HUNTINGTON BEACH, Calif. — The company whose pipeline is suspected in one of the largest oil spills in recent California history has been cited 72 times for safety and environmental violations that were severe enough that drilling had to be curtailed or stopped to fix the problem, regulatory records show.
In all, Beta Operating Co. has been cited 125 times since 1980, according to a database from the Bureau of Safety and Environmental Enforcement, the federal agency that regulates the offshore oil and gas industry. The online database provides only the total number of violations, not the details for each incident.
The company was fined a total of $85,000 for three incidents. Two were from 2014, when a worker who was not wearing proper protective equipment was shocked with 98,000 volts of electricity, and a separate incident when crude oil was released through a boom where a safety device had been improperly bypassed.
Beta, which is a subsidiary of Houston-based Amplify Energy, is under scrutiny after a suspected leak in an underwater pipeline sent 126,000 gallons (572,807 liters) of heavy crude into the ocean waters, fouling the sands of famed Huntington Beach and other coastal communities. The spill could keep beaches closed for weeks or longer.
Environmentalists had feared the oil might devastate birds and marine life in the area. But Michael Ziccardi, a veterinarian and director of the Oiled Wildlife Care Network, said only three oily birds had been found so far.
“At this point we’re cautiously optimistic related to the number of animals that may be affected,” he said Monday at a news conference.
Amplify operates three oil platforms about 9 miles (14.5 kilometers) off the coast of California, all installed between 1980 and 1984. The company also operates a 16-inch pipeline that carries oil from a processing platform to an onshore storage facility in Long Beach. The company has said the oil appears to be coming from a rupture in that pipeline about 4 miles (6.44 kilometers) from the platform.
Before the spill, Amplify had high hopes for the Beta oil field and was pouring millions of dollars into upgrades and new “side track” projects that would tap into oil by drilling laterally.
“We have the opportunity to keep going for as long as we want,” Amplify CEO Martyn Willsher said in an August conference call with investors. He added there was capacity “up to 20,000 barrels a day.”
Investors shared Willsher’s optimism, sending the company’s stock up more than sevenfold since the beginning of the year to $5.75 at the close of trading on Friday. The stock plunged more than 40% in morning trading Monday.

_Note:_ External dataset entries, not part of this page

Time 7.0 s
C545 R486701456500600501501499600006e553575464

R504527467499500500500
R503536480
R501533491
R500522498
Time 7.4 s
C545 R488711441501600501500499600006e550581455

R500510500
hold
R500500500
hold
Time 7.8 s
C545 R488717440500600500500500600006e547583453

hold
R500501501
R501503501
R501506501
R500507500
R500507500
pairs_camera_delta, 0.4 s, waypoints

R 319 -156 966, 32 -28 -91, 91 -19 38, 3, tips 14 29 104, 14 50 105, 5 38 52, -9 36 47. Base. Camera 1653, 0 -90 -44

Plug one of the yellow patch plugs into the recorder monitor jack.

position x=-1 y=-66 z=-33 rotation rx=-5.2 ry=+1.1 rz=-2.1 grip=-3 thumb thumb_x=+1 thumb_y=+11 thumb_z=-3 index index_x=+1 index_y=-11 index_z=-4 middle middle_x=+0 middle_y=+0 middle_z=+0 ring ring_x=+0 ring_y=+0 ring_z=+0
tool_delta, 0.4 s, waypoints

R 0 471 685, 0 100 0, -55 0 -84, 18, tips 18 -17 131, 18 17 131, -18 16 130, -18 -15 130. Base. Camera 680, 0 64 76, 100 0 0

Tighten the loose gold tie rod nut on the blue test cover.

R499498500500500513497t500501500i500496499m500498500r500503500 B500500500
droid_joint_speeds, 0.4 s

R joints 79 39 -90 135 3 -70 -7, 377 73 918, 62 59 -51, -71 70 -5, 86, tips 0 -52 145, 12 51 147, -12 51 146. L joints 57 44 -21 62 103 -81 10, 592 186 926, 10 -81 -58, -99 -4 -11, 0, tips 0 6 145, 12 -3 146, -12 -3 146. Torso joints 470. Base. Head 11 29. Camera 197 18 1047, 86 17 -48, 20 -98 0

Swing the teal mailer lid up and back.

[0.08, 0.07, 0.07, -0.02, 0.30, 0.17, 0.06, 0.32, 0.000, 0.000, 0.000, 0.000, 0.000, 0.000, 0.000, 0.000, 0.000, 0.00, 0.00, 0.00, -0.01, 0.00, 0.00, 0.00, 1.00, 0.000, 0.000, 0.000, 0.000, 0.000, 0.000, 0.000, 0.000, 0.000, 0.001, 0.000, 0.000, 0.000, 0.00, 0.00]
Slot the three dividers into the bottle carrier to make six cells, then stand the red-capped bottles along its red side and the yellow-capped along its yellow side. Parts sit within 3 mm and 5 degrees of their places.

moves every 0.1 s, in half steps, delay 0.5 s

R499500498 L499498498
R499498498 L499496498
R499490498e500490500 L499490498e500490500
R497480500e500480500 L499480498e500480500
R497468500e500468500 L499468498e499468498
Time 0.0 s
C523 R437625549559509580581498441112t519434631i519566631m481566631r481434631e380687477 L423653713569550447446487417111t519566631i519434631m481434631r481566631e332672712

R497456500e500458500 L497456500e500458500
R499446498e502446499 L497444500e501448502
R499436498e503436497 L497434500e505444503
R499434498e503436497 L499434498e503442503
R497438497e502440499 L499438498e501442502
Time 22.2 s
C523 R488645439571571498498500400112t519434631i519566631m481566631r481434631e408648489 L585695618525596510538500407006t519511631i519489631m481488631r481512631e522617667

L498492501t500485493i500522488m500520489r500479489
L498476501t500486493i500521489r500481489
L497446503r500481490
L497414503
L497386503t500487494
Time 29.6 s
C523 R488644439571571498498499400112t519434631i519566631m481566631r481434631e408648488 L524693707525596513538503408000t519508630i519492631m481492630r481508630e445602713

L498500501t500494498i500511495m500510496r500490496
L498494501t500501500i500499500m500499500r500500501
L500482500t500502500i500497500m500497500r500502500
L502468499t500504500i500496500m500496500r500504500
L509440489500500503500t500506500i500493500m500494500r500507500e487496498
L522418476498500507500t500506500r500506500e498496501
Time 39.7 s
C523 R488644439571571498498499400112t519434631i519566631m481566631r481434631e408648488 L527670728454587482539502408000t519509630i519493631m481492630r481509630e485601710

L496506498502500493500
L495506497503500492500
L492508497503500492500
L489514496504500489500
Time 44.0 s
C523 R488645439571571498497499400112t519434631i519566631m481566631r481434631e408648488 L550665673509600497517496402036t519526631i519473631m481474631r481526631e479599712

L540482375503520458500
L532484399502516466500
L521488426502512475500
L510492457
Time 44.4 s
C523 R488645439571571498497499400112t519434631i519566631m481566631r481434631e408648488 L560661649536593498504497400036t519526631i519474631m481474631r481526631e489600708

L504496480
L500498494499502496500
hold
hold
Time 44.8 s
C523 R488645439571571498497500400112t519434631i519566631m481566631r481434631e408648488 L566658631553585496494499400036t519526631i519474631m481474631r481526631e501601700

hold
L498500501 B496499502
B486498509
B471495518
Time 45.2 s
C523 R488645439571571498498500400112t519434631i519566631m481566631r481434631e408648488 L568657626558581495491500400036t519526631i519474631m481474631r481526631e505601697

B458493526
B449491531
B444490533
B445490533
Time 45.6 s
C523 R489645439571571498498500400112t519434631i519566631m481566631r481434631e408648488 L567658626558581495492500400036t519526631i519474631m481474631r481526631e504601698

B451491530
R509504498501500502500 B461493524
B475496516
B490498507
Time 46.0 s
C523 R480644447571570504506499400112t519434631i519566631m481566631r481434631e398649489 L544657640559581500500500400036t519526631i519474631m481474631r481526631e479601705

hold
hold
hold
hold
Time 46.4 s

The company filed for bankruptcy in 2017 and emerged a few months later. It had been using cash generated by the Beta field and others in Oklahoma and Texas to pay down $235 million in debt.
Some residents, business owners and environmentalists questioned whether authorities reacted quickly enough to contain the spill. People who live and work in the area said they noticed an oil sheen and a heavy petroleum smell Friday evening.
Booms were deployed on the ocean surface Sunday to try to contain the oil while divers sought to determine where and why the leak occurred. On land, there was a race to find animals harmed by the oil and to keep the spill from harming any more sensitive marshland.
But it was not until Saturday afternoon that the Coast Guard said an oil slick had been spotted and a unified command established to respond. And it took until Saturday night for the company to shut down the pipeline.
Rick Torgerson, owner of Blue Star Yacht Charter, said on Friday evening “people were emailing, and the neighbors were asking, ‘Do you smell that?’” By Saturday morning, boats were returning to the marina with their hulls covered in oil, he said.